Key issues Pipeline Physics addresses with its models
Key issues we address with our models include:
Strategic issues:
- Simultaneously considering risks, financial goals and corporate strategy.
- Balancing investments among early stage trials, late stage trials and current revenue streams.
Pipeline issues:
- The value created when discovery and development resolve uncertainty and risk.
- Compounds' probabilities of technical success and phases' success rates.
- Trials' and programs' cycle-times, because getting medicines to market sooner saves precious patent protected time for sales.
Operational issues:
- Pipeline management: Investing in phase I to create good scenarios for phase II. Investing in phase II to create good scenarios for phase III.
- Back-up (follow-on) compounds: Sequencing backup compounds to maximize value, especially considering cycle-times, the probabilities of technical success and the information produced by the lead compound's trials.
- Sequencing indications: Testing indications in
parallel or in sequence to maximize value. Selecting the right
indication(s) to be first for phase IIA (proof of concept),
phase III, regulatory approval and initial negotiations with
payers. Forming good assumptions about launch date, price, impact
on sales force and probability of success. Creating flexibility
so one can adjust as assumptions change.
- Multiple trials of varying sizes: Maximizing value over all trials, considering both larger trials, which reduce the probabilities of false-positives and false-negatives, and smaller trials, which allow more compounds to be tested while honoring budgets.
- Adaptive phase II trials: Phase II trials decide the dosages, biomarkers and patient populations to be tested in phase III. Yet, they begin with great uncertainty. Adaptive trials create flexibility that increases a drug's likelihood of phase III success while improving its risk-benefit profile and increasing its value.
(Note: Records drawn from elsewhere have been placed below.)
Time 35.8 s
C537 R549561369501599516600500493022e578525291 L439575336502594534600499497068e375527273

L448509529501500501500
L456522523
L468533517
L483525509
- Adaptive phase III trials: When key trial issues are still uncertain, such as dosages and biomarkers, adaptive designs can reduce costs and cycle-time, or if needed, extend them, all while increasing a compound's probability of success. Generally, adaptive trials implement a basic principle for managing uncertainty: when uncertainty is resolving, delay decisions until the last responsible moment.
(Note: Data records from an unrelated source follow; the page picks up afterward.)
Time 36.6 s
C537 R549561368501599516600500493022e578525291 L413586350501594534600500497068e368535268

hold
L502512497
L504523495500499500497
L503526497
- Coordinating phase II and phase III designs: Phase II has such a strong effect on Phase III's probability of success that jointly designing phase II and phase III trials can create more value than designing the trials separately.
- Dosage levels: Selecting dosages and determining the number of dosages to test in phase II and phase III trials affects a compound's probability of phase III success, its risk-benefit profile and the likelihood and magnitude of reimbursements from payers.
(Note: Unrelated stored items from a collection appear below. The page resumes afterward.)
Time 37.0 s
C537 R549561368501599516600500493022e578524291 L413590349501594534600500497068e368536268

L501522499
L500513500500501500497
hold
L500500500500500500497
- Confirming biomarkers: Trial designs for testing biomarkers affect costs, cycle-time, the probability of success and the patient populations addressed by an indication. Decisions regarding the number of biomarkers to test and their sequence of testing are similar to those for lead and back-up compounds. Importantly, when making these decisions, one should use a portfolio approach, rather than considering each compound's program independently. For example, in oncology one may have multiple lead candidates and each candidate may have multiple associated indications, backup compounds, primary biomarkers and exploratory biomarkers. Maximizing value, minimizing risk and increasing flexibility, so one has good options if the initial trials fail, requires a portfolio approach.